I am gonna jump straight into those next steps I was talking about in my last post. Because these doctors did not give me much time to breathe and accept the whole newness of the OCD diagnosis. Nope, they went into action mode.
First, I got a 10-minute call to tell me that before starting therapy I would have to up my medication (citalopram) to 60mg. Tripling what I take now! Optimisation is what they call it. If that does not work we will also do therapy but apparently, some people are fine just bobbing through life on 60mg of SSRI so I might not need it.
Then, I had an actual face to face appointment with the psychiatrist that would guide me through the hazards of the tripling. And hazardous it is, first side effect: writers block. I have been staring at this sentence for about two days now.
So, enough of that. During above mentioned appointment I got told the following: “Start taking 40 mg tomorrow and then after a week go to 60mg.” My immediate thought was.. no fucking way! I mean, why? Seriously, fuck off!
If you find above reaction over the top read This Post for some insight in my previous medication drama.
What actually came out was something along the lines of “ehm any chance we can go slower?” To which the guy (should I call him doctor?) pretty reasonably said “Why wait?
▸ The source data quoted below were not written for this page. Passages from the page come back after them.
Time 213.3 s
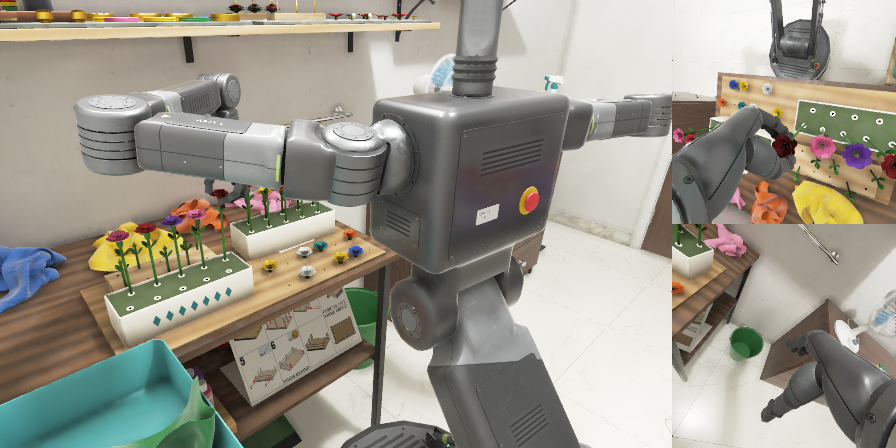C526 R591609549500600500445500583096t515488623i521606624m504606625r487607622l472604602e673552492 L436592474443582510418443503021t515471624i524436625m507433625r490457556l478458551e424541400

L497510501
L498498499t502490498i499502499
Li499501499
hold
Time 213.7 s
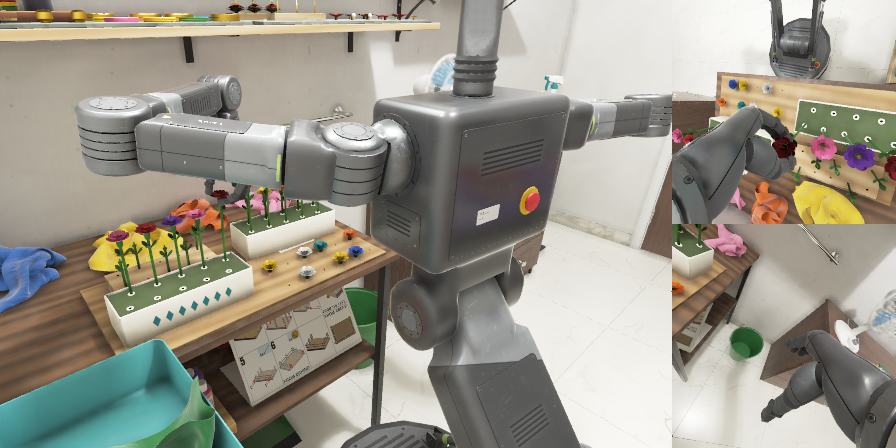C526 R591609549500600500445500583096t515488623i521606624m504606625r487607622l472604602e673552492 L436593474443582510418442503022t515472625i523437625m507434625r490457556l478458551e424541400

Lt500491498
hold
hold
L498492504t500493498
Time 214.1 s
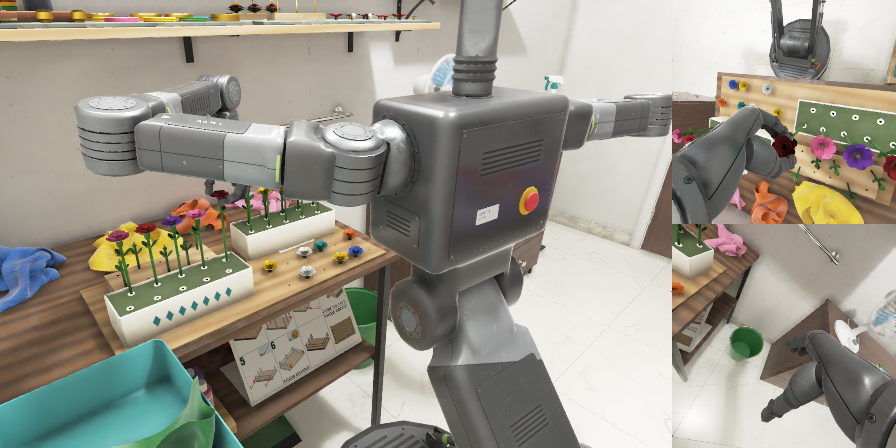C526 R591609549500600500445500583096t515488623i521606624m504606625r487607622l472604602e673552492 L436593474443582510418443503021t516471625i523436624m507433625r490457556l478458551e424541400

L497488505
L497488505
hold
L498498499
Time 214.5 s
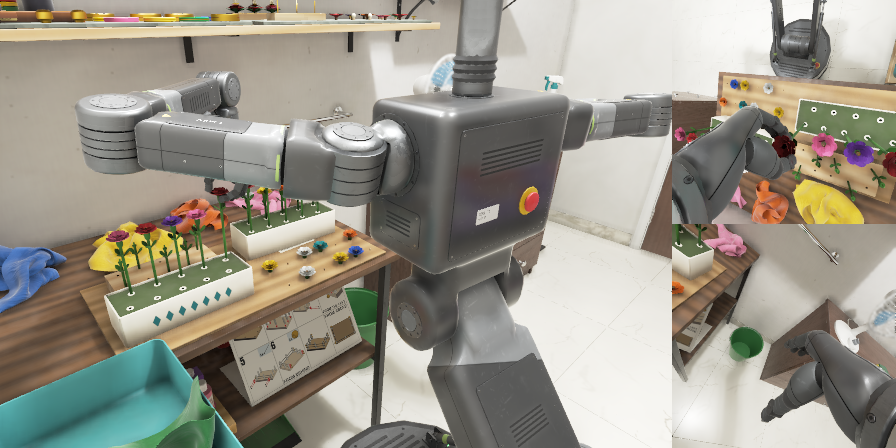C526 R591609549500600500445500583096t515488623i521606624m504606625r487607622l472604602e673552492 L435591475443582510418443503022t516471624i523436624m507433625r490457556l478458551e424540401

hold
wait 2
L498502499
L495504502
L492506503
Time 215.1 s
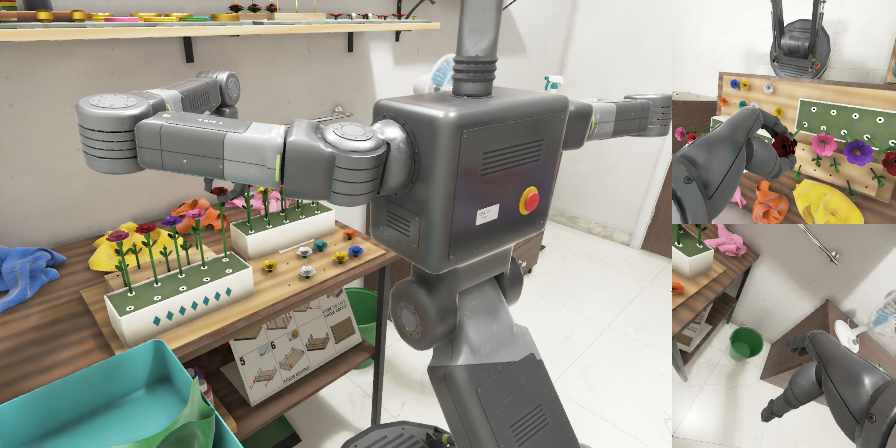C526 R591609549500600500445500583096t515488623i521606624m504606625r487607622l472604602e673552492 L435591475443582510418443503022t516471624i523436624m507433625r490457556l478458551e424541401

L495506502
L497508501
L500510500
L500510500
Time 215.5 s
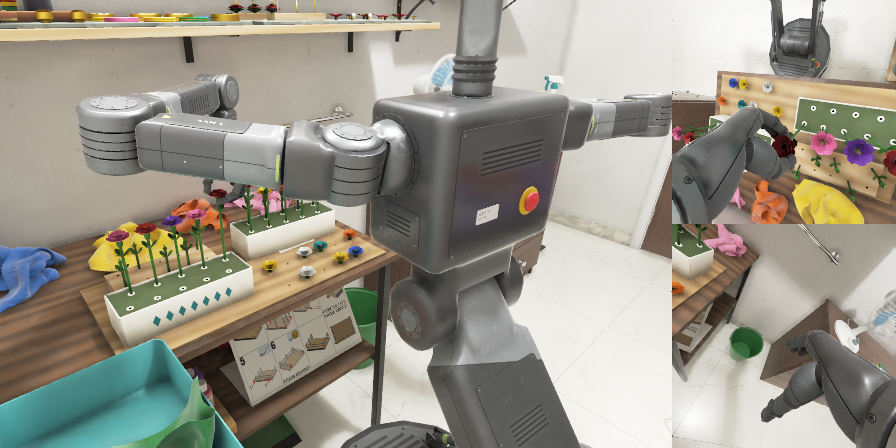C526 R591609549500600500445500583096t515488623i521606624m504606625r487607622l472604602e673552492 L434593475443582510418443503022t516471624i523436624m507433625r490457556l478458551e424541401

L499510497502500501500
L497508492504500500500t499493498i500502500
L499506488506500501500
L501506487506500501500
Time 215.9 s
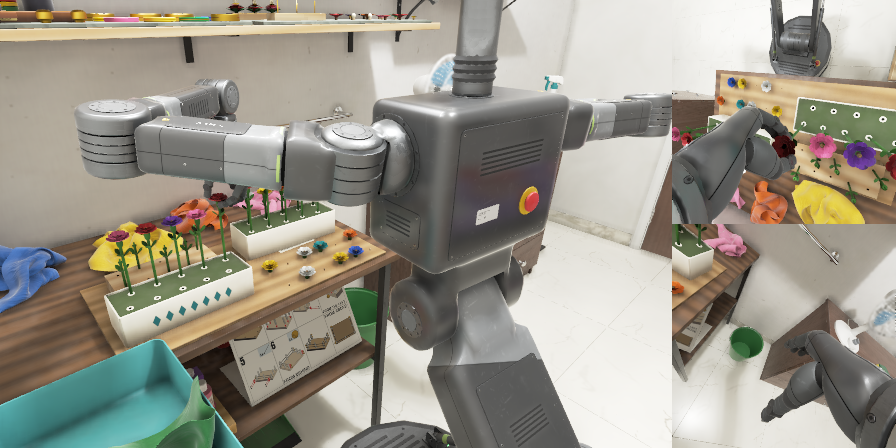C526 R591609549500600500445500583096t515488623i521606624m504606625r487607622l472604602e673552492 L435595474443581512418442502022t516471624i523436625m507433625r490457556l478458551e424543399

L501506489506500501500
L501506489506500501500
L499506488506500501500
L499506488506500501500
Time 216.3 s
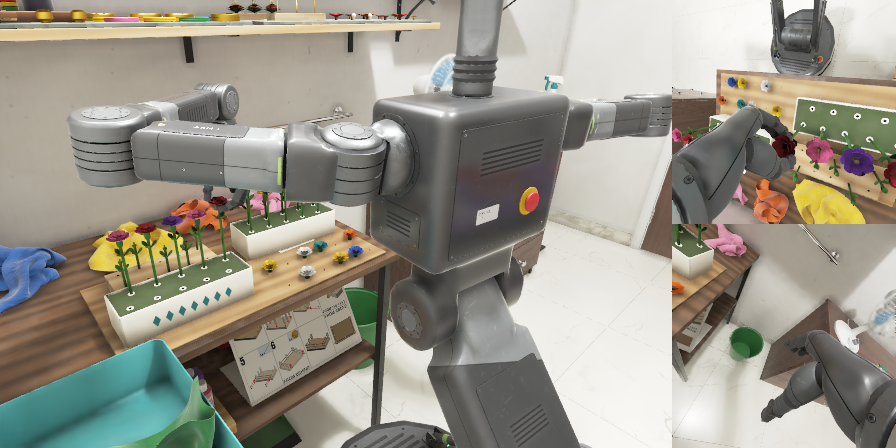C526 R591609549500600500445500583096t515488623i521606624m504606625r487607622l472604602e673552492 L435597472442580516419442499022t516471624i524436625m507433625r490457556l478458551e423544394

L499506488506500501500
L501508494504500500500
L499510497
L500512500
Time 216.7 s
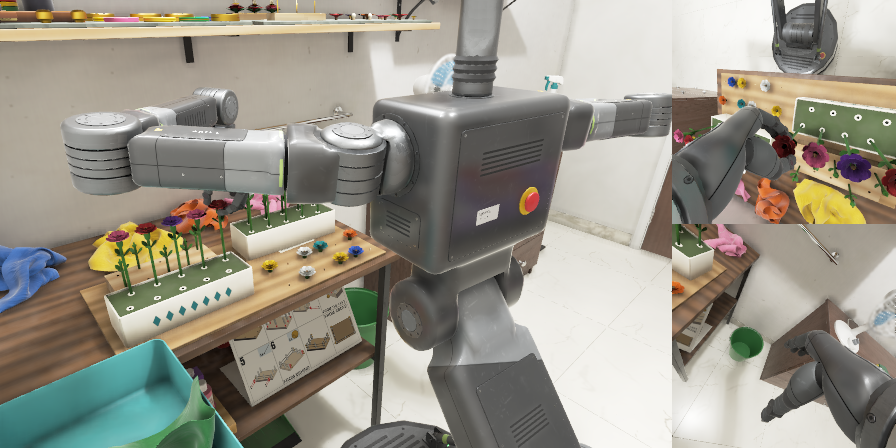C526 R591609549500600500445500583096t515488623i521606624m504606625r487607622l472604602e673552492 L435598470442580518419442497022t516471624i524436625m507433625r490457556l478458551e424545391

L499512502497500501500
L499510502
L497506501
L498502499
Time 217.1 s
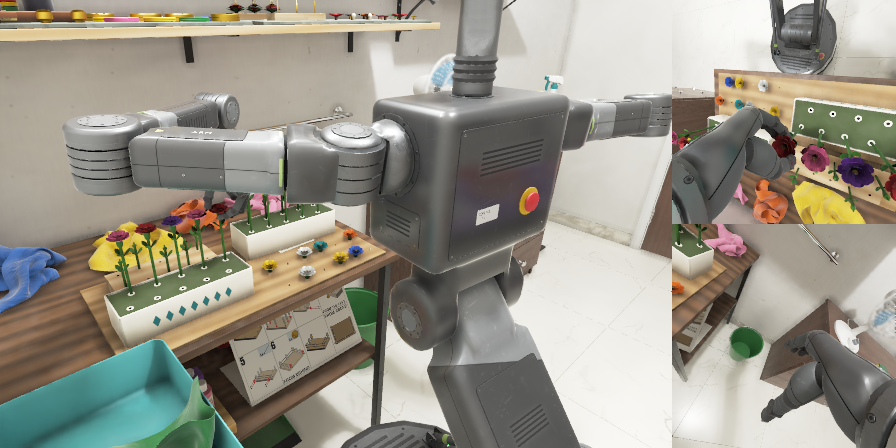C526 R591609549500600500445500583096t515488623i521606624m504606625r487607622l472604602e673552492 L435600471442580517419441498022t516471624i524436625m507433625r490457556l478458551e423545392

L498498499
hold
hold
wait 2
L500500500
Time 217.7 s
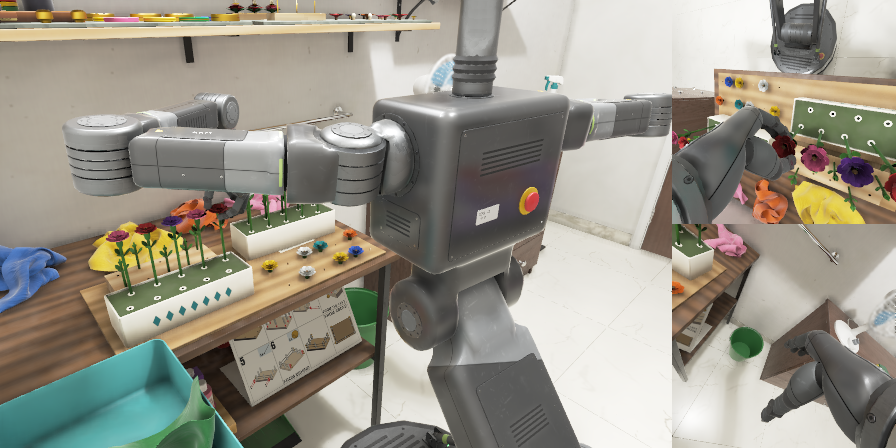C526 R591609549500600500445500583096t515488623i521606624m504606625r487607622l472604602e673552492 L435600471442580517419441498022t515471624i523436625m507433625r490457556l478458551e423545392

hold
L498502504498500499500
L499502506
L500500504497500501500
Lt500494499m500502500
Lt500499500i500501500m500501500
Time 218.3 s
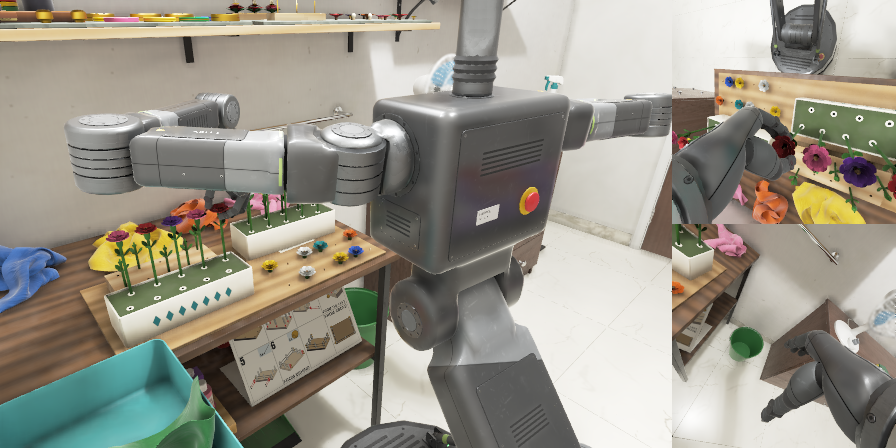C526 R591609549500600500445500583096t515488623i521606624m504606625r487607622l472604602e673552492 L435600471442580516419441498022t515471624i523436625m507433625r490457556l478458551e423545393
Basically, you’re gonna feel like shit for a while anyway, better get it over with quickly.” He was right of course.
However, the next day when I was staring into the medicine box, yes, I’ve got a medicine box, it is pink, I took 30mg instead of the agreed to 40. Because I am stubborn/scared like that. It took me a week longer to get to 40mg and that is where I am at now two weeks later.
I have to be honest here and say that even though I have sweat attacks am intensely tired have tinnitus and some weird blurry vision things going on, it is actually easier than I thought. Still pretty freaky on a daily basis but so far doable. According to my doctor guy all those things are super normal (seriously) and so far, so good.
I saw him yesterday again and I must say that he knows how to deal with me. When I told him I was taking it slow he said “fine but is that common sense, or fear driven?”. Super annoying but super right. When I asked him if I could not just try on 40mg he told me “sure you can, then in 12 weeks if it doesn’t work, you will have to go up to 60 anyway”. I hate that guy!
Yesterday I got an ECG in the hospital as well because with the amount of Citalopram I am taking there is this teeny tiny risk that it messes with my heart rhythm. Yay, that is exactly what we anxiety dorks need.
Until I get the results I am not allowed to go to 60mg. Which seems like a win but waiting for results does my head no good either.
Aargh! I know! How annoying am I?! No winning with me really, is there? Sorry guys, it frustrates the hell out of me too. I’ll just go to bed now and try to sleep through the tinnitus and the sweats.
Thanks for baring with me, who knows maybe in about a year I’ll be normal! Man, how boring would that be. See, no winning here. Byeee!